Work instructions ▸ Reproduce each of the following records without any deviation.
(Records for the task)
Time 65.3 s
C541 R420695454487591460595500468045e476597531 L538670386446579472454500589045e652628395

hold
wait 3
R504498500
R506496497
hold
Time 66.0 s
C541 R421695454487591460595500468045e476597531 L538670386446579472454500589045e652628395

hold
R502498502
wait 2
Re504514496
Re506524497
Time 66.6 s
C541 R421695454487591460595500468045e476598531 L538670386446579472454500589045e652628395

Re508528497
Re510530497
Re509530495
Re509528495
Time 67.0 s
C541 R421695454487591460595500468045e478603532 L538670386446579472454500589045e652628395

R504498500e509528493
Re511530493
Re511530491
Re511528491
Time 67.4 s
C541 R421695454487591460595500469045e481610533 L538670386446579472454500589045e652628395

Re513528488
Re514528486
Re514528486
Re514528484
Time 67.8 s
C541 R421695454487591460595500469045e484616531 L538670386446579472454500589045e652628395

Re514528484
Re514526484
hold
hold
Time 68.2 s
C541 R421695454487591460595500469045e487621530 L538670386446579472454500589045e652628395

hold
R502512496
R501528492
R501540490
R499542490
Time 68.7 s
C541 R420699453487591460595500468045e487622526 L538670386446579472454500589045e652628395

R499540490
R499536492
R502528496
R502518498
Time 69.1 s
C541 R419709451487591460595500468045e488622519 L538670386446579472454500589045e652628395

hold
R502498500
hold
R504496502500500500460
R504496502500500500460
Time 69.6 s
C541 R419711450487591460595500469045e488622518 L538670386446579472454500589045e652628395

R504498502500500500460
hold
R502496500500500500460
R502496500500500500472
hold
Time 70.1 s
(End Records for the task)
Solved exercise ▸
Time 65.3 s
C541 R420695454487591460595500468045e476597531 L538670386446579472454500589045e652628395

hold
wait 3
R504498500
R506496497
hold
Time 66.0 s
C541 R421695454487591460595500468045e476597531 L538670386446579472454500589045e652628395

hold
R502498502
wait 2
Re504514496
Re506524497
Time 66.6 s
C541 R421695454487591460595500468045e476598531 L538670386446579472454500589045e652628395

Re508528497
Re510530497
Re509530495
Re509528495
Time 67.0 s
C541 R421695454487591460595500468045e478603532 L538670386446579472454500589045e652628395

R504498500e509528493
Re511530493
Re511530491
Re511528491
Time 67.4 s
C541 R421695454487591460595500469045e481610533 L538670386446579472454500589045e652628395

Re513528488
Re514528486
Re514528486
Re514528484
Time 67.8 s
C541 R421695454487591460595500469045e484616531 L538670386446579472454500589045e652628395

Re514528484
Re514526484
hold
hold
Time 68.2 s
C541 R421695454487591460595500469045e487621530 L538670386446579472454500589045e652628395

hold
R502512496
R501528492
R501540490
R499542490
Time 68.7 s
C541 R420699453487591460595500468045e487622526 L538670386446579472454500589045e652628395

R499540490
R499536492
R502528496
R502518498
Time 69.1 s
C541 R419709451487591460595500468045e488622519 L538670386446579472454500589045e652628395

hold
R502498500
hold
R504496502500500500460
R504496502500500500460
Time 69.6 s
C541 R419711450487591460595500469045e488622518 L538670386446579472454500589045e652628395

R504498502500500500460
hold
R502496500500500500460
R502496500500500500472
hold
Time 70.1 s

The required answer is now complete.